On North Asia, America's more assertive leadership could be a problem in relation to North Korea, but this has to be settled between the two countries themselves. In relation to China's ascendancy, the U.S. might be prone to misinterpreting it, although it might not be at all a Chinese problem. So, in North East Asia while the existing relations might be maintained, a more assertive U.S., might bring about new tensions. But a more multilateralist attitude on the part of the U.S. might alleviate some of the existing tensions.
Regional efforts to face global terrorism will be important. First, this is more palatable for domestic constituencies in individual countries and helps alleviate pressure from the U.S. to do some of the things that are not necessarily a top priority for individual countries or the region or sub-region. Regional cooperation will be more important if the U.S. becomes more unilateral in its approach in the future. The request by the U.S. to cooperate against global terrorism will put additional pressure on regional institutions to get their act together.
Each of the countries in the Asia-Pacific region has to reconcile its own priorities with the need to fight global terrorism. In most cases, U.S. support might be important, especially cooperating and supporting in the fields of intelligence, police work and money-laundering. Consolidating each society should be the main task of individual countries, especially Muslim ones.
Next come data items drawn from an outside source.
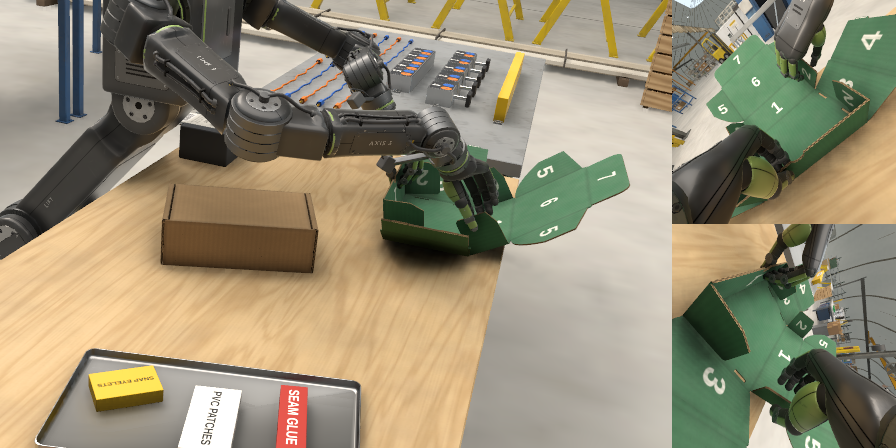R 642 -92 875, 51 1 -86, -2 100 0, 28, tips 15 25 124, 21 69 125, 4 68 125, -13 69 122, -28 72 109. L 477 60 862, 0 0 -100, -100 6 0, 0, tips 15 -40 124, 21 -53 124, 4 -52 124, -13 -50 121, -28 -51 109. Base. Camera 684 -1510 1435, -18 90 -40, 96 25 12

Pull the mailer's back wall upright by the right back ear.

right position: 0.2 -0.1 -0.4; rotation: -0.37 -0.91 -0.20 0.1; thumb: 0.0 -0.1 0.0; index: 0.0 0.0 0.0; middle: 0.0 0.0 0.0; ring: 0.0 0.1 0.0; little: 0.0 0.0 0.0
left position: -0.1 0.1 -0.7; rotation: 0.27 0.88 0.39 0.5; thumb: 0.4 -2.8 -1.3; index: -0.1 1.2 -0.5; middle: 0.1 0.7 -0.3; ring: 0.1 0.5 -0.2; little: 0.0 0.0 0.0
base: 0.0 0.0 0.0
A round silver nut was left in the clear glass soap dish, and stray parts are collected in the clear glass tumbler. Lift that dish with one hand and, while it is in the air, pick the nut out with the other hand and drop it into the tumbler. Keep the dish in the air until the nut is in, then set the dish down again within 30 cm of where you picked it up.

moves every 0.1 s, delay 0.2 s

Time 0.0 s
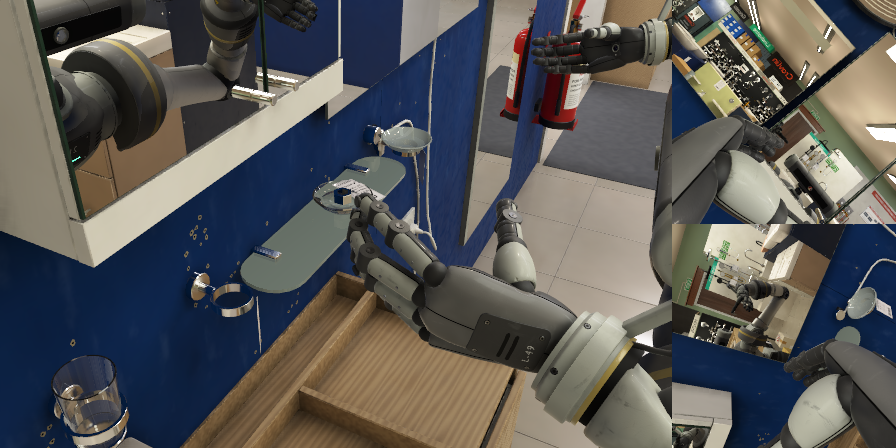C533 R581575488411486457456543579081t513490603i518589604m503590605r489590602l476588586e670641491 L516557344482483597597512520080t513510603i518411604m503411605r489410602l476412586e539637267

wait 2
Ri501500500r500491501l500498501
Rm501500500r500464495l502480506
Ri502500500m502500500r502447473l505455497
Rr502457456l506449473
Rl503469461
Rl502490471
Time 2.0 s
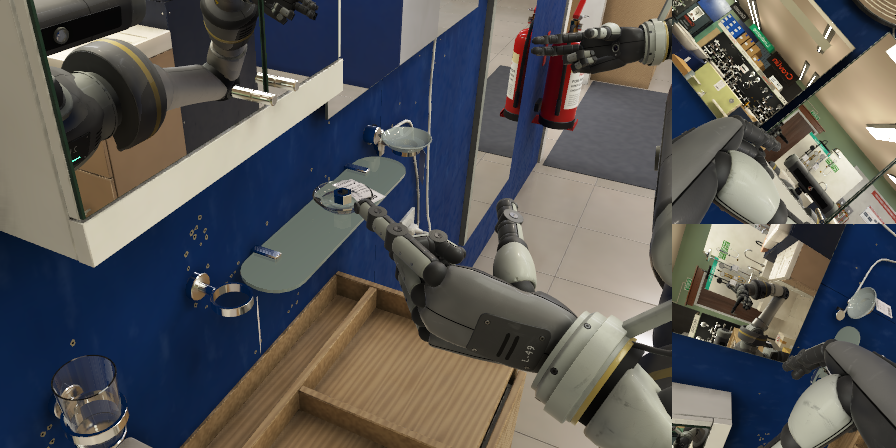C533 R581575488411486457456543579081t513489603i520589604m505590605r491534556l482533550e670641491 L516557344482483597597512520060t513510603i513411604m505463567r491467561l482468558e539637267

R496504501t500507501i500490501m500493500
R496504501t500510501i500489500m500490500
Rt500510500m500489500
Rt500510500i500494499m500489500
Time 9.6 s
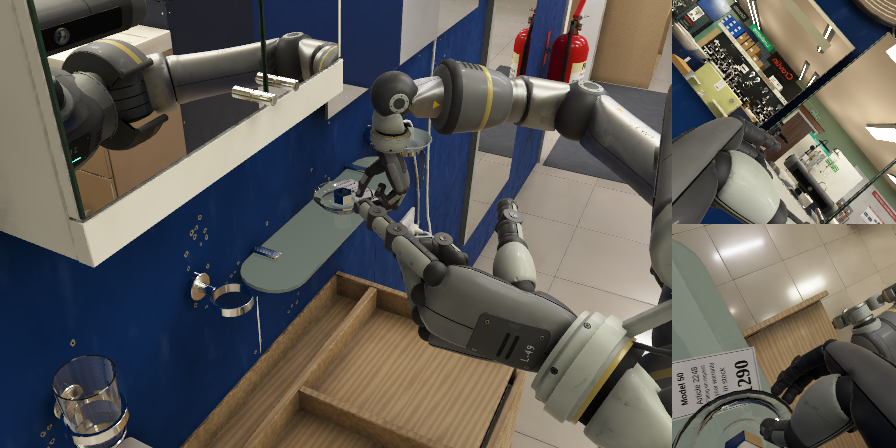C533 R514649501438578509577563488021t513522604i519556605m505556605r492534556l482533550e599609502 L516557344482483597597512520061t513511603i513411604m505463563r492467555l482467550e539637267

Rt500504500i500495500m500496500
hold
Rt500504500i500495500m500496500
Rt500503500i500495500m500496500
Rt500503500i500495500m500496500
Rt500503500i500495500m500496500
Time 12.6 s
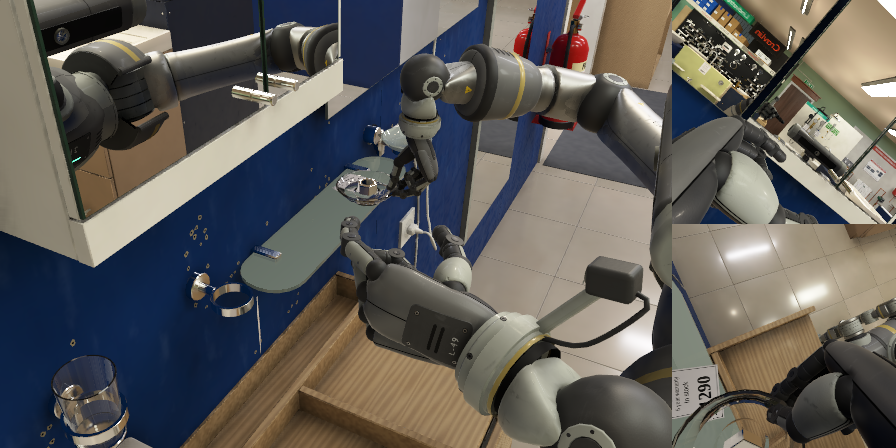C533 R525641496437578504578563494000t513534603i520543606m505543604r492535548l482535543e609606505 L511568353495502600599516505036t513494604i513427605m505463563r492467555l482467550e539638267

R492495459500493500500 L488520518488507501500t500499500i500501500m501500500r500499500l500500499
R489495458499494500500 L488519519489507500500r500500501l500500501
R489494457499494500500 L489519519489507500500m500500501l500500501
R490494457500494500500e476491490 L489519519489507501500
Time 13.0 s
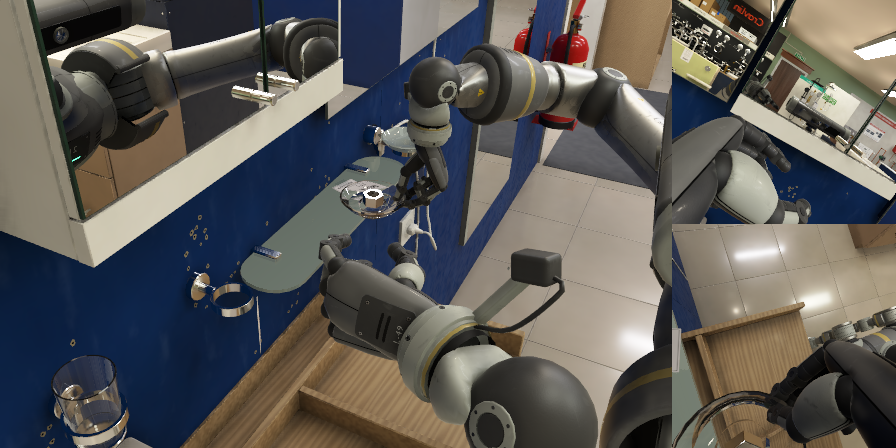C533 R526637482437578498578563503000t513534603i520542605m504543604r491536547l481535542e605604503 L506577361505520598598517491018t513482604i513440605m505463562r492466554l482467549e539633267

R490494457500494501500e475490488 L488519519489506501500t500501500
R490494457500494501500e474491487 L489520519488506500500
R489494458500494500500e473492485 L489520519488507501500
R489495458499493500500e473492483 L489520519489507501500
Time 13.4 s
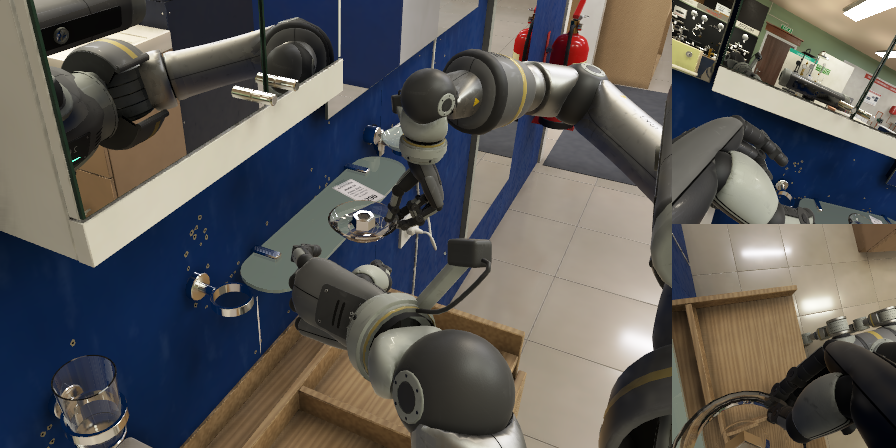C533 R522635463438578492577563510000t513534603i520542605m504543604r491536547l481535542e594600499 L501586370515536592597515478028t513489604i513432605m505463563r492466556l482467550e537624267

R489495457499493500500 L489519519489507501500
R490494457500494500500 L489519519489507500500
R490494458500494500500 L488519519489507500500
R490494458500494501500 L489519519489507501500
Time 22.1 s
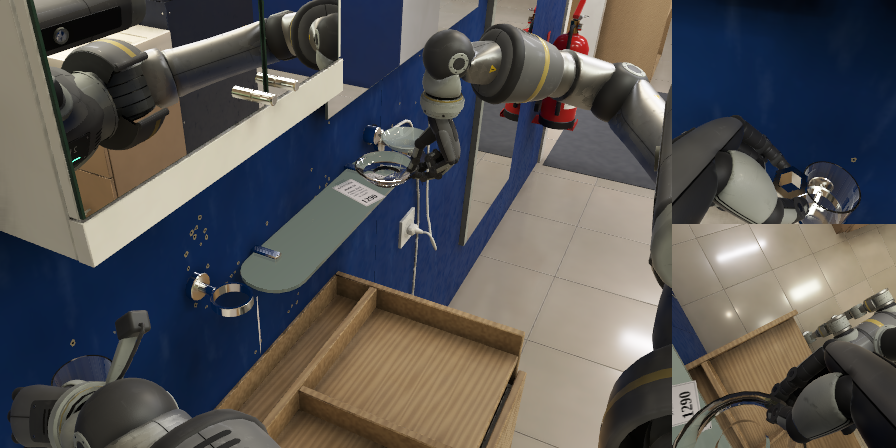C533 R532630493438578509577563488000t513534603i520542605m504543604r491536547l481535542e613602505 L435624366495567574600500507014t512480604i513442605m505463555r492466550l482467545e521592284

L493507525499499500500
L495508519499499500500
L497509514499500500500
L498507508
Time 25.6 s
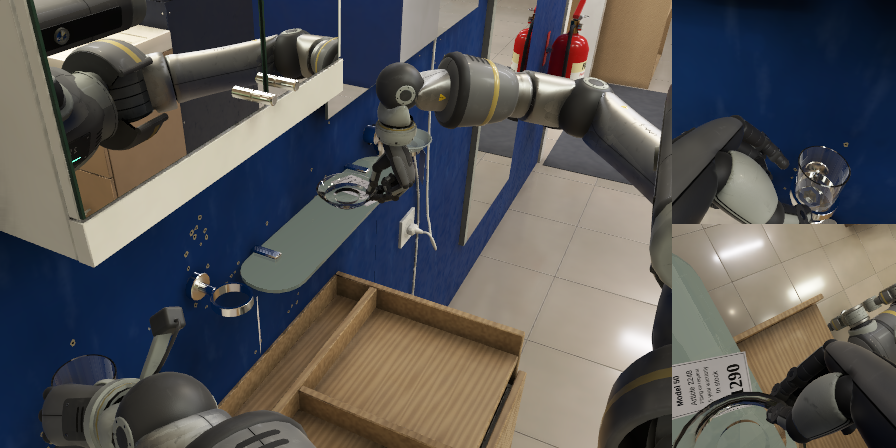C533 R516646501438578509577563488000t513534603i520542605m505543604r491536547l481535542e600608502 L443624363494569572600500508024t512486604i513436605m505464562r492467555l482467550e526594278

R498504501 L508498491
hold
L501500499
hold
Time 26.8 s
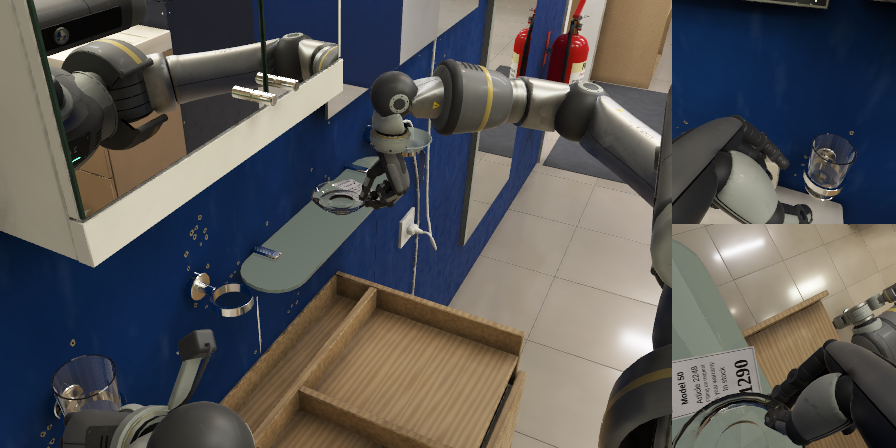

They have the difficult, but critical, task to influence political Islam to become moderate, open and democratic.
In the end, the struggle is really for ideas and visions. In this case, Sept. 11 has also been a wake-up call for many Muslim countries as well. Their challenge is to transform Islam into a religion of peace, moderation, openness, and democratic values, and to make the world understand and accept it. So, there is a new challenge for every individual country after Sept. 11, namely to keep their country together, keep them peaceful and developing well and to be able to withstand extremist ideas and religions.
The article is an extract from Jusuf Wanandi's paper for the Asia Pacific Roundtable on June 3, in Kuala Lumpur.